Canada's role on the international scene after World War
II took a little time to develop, just as the landscape
of the postwar world took a little time to come into
focus. The world looked upon the great victory over Nazi
Germany and the Empire of Japan as the triumph of good
over evil. The U.S., Canada, Britain, the Soviet Union
and the rest of the allies had worked together as good
international citizens to make the world a better place.
Their had been issues after the war
between the allies over the partition of Germany, and
Austria, and the ultimate government accepted in Poland,
the country which the west had gone to war over. There
were mutual suspicions between the west and the Soviet
Union, but nothing which could no be worked out. Many
in the west felt that the Russians had sacrificed much
more in the war and that Stalin was rightfully looking
out for Soviet interests in the new world. This was to
change drastically in March of 1946.
In March at Fulton Missouri, Winston Churchill, who was
now the leader of the opposition in England, gave a
speech which warned of Soviet expansionism and
aggression. This speech set in motion a number of events
which were to led to the outbreak of the cold war.
Churchill's
Fulton speech had however, been triggered by an event
six months before in Ottawa which had been kept secret
by the western powers and had had a powerfully sobering
effect upon those who believed that the Soviet Union was
a benevolent, generous power under Joseph Stalin.
On the night of
September 5th, 1945, a Russian cipher clerk left the
Soviet Embassy in Ottawa with secret documents hidden in
his cloths.
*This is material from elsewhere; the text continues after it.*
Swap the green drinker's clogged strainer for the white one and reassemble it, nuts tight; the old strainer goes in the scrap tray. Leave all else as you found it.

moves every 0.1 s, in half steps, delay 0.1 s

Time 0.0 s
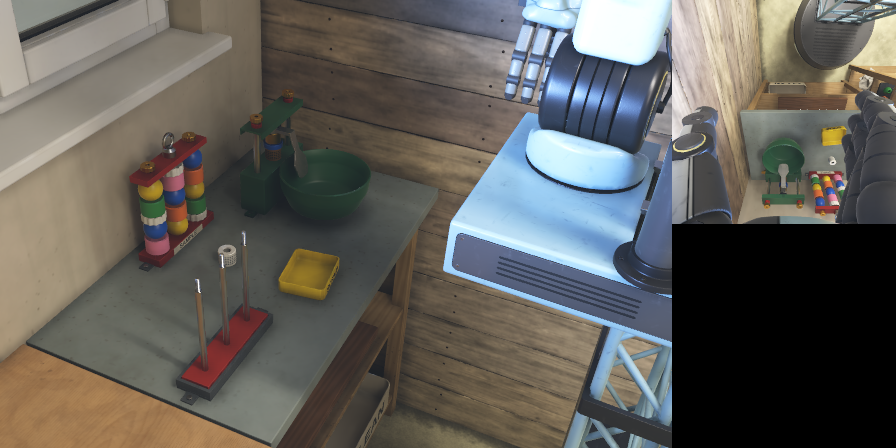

These papers documented the infiltration of
the Canadian government by Soviet sympathisers who were
passing on nuclear information and secrets to the Soviet
Union in order to help Stalin develop and test his own
nuclear bomb. The man carrying these documents was Igor
Gouzenko and he intended to turn the information over to
the RCMP and tell them his story.
Gouzenko had become
disillusioned with the contrast between Soviet and
Canadian life and realized that Stalin had been
deceiving the people of the Soviet Union. He and his
wife had been assigned to the Ottawa Embassy and in the
fall of 1944 were informed that they were being
recalled. This recalled was delayed several times and
during that period Gouzenko and his wife decided that
they were going to defect and use their knowledge of the
Soviet espionage activities to buy there protection and
freedom in Canada.
After trying several
times to tell his story, to newspapers and the RCMP, he
was finally believed by the RCMP and taken under
protective security. The shock that his revelations had
to the Canadian government was frightening. Mackenzie
King made a trip to Washington to visit Truman and the
England to visit Prime Minister Attlee, both of who were
informed of the spy ring. These actions began the
process which cumulated in Churchill's speech six months
later and by which Truman and the west pulled together
in preparing to resist the subversive, overt, political
and economic attacks of he Soviet Union.
Canada planted herself squarely in the
realm of the western world with the United States and
Greta Britain and as Churchill stated, the Iron Curtin
had fallen and the cold war was on. The brief wonderful
period of peace after World War II had transformed into
a new and eventually much more dangerous confrontation,
with global annihilation as a real possibility.